From 90736eb3232d208ee048493f371075e4272e0944 Mon Sep 17 00:00:00 2001
From: Mikulas Patocka <mpatocka@redhat.com>
Date: Thu, 23 Jun 2022 14:53:25 -0400
Subject: dm mirror log: clear log bits up to BITS_PER_LONG boundary

Commit 85e123c27d5c ("dm mirror log: round up region bitmap size to
BITS_PER_LONG") introduced a regression on 64-bit architectures in the
lvm testsuite tests: lvcreate-mirror, mirror-names and vgsplit-operation.

If the device is shrunk, we need to clear log bits beyond the end of the
device. The code clears bits up to a 32-bit boundary and then calculates
lc->sync_count by summing set bits up to a 64-bit boundary (the commit
changed that; previously, this boundary was 32-bit too). So, it was using
some non-zeroed bits in the calculation and this caused misbehavior.

Fix this regression by clearing bits up to BITS_PER_LONG boundary.

Fixes: 85e123c27d5c ("dm mirror log: round up region bitmap size to BITS_PER_LONG")
Cc: stable@vger.kernel.org
Reported-by: Benjamin Marzinski <bmarzins@redhat.com>
Signed-off-by: Mikulas Patocka <mpatocka@redhat.com>
Signed-off-by: Mike Snitzer <snitzer@kernel.org>
---
 drivers/md/dm-log.c | 2 +-
 1 file changed, 1 insertion(+), 1 deletion(-)

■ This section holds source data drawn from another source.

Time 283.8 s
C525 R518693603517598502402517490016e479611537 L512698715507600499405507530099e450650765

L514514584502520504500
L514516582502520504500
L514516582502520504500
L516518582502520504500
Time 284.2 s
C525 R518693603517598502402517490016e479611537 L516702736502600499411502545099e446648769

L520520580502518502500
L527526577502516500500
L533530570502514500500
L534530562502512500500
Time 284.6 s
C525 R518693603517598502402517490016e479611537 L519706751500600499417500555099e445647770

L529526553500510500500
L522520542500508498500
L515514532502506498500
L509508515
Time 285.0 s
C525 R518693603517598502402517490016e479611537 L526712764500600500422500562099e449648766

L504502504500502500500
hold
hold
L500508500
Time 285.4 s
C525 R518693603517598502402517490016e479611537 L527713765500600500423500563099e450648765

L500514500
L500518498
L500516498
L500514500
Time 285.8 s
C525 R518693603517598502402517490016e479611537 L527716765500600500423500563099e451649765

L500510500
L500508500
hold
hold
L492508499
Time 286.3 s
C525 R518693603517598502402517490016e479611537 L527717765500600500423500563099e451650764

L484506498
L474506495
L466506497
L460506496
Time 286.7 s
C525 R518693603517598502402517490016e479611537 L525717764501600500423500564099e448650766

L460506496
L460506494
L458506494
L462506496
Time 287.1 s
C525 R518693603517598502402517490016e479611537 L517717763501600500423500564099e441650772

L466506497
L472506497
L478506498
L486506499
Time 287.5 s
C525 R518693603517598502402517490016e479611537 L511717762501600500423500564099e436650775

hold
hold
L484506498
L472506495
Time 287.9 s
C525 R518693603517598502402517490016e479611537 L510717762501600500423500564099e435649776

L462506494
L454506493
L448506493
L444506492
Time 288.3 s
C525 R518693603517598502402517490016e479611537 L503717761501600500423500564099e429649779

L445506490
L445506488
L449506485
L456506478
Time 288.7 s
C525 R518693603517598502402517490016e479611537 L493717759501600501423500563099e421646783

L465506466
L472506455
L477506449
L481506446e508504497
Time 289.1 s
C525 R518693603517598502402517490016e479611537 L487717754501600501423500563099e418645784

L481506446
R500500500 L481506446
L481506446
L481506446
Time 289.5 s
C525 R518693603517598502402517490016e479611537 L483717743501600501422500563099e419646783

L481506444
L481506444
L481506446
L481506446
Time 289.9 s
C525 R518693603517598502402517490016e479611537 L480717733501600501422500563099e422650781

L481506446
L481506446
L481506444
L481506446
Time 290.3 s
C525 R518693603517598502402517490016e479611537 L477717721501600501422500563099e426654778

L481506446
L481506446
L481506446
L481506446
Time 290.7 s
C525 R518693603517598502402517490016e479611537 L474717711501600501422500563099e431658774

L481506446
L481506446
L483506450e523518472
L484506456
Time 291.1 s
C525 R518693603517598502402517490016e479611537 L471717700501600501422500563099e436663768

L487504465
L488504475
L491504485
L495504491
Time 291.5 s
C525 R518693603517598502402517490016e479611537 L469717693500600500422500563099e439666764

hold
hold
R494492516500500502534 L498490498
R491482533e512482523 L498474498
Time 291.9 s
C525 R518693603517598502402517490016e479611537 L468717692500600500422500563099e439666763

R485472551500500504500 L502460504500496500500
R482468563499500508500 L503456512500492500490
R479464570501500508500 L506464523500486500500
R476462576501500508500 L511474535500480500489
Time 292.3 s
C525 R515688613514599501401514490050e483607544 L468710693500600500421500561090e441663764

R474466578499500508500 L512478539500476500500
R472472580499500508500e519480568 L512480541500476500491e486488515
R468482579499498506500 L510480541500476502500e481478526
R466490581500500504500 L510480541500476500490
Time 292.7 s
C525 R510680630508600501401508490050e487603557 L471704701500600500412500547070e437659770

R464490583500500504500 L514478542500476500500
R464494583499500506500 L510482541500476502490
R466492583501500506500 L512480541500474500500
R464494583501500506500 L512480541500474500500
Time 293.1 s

diff --git a/drivers/md/dm-log.c b/drivers/md/dm-log.c
index 2dda05aada23..0c6620e7b7bf 100644
--- a/drivers/md/dm-log.c
+++ b/drivers/md/dm-log.c
@@ -615,7 +615,7 @@ static int disk_resume(struct dm_dirty_log *log)
 			log_clear_bit(lc, lc->clean_bits, i);
 
 	/* clear any old bits -- device has shrunk */
-	for (i = lc->region_count; i % (sizeof(*lc->clean_bits) << BYTE_SHIFT); i++)
+	for (i = lc->region_count; i % BITS_PER_LONG; i++)
 		log_clear_bit(lc, lc->clean_bits, i);
 
 	/* copy clean across to sync */
-- 
cgit v1.2.3